The present article presents a third element in this development. This article introduces concepts that are of relevance for the selection of base models in CFA. These concepts are well- known in the log-linear literature (Christensen, 1997). However, these concepts have, thus far, been chiefly discussed in regard to their implications for the estimation of parameters and odds ratios. After stating that the estimation of neither parameters nor odds ratios and their significance tests are not affected, most authors move on and talk about different topics. We believe, however, that the results presented in this article have implications for model selection in log-linear modeling as well. Specifically, when models are selected in which predictor-criteria relationships are modeled and/or some of the margins are fixed, the selection of the proper log-linear model is of colossal importance for the interpretation of results. While this is a topic for another discussion, it can be stated at this point that in log-linear modeling as well as in CFA, the selection of models is restricted depending on the nature of variables.

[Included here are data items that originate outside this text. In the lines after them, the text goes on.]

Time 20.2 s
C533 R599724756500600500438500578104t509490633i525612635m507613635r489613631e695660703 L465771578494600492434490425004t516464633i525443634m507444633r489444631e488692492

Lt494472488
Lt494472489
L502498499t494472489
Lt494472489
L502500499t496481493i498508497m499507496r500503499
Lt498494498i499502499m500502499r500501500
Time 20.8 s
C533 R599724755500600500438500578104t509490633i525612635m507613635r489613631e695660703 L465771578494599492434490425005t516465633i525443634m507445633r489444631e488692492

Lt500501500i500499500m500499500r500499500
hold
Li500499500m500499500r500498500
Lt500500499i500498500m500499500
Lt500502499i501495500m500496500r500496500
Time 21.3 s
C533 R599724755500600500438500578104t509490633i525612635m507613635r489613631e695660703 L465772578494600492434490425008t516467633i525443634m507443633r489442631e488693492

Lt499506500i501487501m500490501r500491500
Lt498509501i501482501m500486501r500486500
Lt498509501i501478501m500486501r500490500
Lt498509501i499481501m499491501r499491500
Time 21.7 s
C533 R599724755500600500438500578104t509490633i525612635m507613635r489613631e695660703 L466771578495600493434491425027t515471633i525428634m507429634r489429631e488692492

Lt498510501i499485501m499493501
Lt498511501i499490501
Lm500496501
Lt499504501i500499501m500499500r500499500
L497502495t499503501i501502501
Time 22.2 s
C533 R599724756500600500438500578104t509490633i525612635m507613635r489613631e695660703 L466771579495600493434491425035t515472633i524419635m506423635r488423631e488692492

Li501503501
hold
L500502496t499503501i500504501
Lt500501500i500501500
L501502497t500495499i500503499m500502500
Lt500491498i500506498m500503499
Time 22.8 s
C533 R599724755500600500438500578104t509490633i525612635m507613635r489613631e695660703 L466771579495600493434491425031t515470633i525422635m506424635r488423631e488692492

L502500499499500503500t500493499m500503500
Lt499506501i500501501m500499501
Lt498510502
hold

The present article discussed the selection of base models from the perspective of status of variables in PCFA. The main criteria for model specification were the status of variables as fixed versus random and as predictors versus criteria. The result of the application of the rules that were formulated was a base model that then was subjected to standard CFA routines. Yet, there are more criteria that can be used to select a base model. For instance, one can ask whether for the random variables on the criterion side, more parsimonious models than the saturated one can be considered, and how to identify these models. Table 3 indicates already that more parsimonious models may be possible. This applies accordingly when the predictors are random and the criteria are fixed, as is the case in Discriminant CFA (DCFA; see von Eye, Schuster, & Gutiérrez-Peña, in preparation). One can try to fit log-linear models to either only the predictors (PCFA) or only the criteria (DCFA) and thus arrive at a more parsimonious base model. The gain of this approach will be twofold. First, there will be more statistical power. Thus, it is more likely that types and antitypes will be detected. Second, and for the interpretation of types and antitypes equally important, these parsimonious models will show what main effects and interactions do versus do not exist in the criteria when the table is collapsed with respect to the predictors (criteria) thus creating a natural basis for interpretation. Future work will have to develop this argument in more detail (Schuster & von Eye, in preparation).
The present article focused on the model of Prediction CFA. PCFA is only one of a number of regional CFA models. These are models where variables can have a different status such as, for instance, predictors and criteria. Other examples of regional CFA models include Discrimination CFA where variables can be fixed on the predictor side. The consequences that different sampling schemes have for Discrimination CFA are not exactly the same as the consequences for PCFA. Therefore, a parallel paper is being prepared where sampling schemes are discussed for Discrimination CFA (von Eye, Schuster, & Gutiérrez-Peña, in preparation). Later works will have to address the issue of sampling schemes and their consequences for all of CFA.